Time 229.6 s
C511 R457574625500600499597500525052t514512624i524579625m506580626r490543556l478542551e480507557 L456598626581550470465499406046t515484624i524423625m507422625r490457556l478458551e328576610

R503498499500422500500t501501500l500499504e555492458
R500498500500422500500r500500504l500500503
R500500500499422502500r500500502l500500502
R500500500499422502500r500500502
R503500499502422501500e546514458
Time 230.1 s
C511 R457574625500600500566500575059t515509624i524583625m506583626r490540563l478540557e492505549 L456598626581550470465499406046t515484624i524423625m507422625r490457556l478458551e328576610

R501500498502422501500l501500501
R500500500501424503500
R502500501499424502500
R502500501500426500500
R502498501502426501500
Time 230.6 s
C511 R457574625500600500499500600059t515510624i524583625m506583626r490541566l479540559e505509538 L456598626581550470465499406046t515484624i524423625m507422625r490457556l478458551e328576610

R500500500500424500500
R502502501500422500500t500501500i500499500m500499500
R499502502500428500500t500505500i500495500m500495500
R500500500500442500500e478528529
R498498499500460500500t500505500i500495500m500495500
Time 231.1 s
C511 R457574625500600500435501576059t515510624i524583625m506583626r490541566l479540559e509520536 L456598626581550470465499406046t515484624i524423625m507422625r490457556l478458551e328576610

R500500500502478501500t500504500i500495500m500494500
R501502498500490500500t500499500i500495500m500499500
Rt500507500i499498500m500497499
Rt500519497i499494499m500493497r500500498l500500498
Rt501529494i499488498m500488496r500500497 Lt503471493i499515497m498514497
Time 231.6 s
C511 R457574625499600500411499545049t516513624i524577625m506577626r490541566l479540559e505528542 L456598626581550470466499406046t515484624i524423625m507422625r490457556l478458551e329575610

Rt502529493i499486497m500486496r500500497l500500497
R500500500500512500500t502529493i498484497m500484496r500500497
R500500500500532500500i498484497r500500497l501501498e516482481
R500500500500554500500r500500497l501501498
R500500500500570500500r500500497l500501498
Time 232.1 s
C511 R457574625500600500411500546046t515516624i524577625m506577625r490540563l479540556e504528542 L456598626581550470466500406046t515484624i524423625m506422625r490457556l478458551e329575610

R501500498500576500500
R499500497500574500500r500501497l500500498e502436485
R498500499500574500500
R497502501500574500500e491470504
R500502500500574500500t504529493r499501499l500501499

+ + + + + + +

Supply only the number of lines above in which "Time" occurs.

6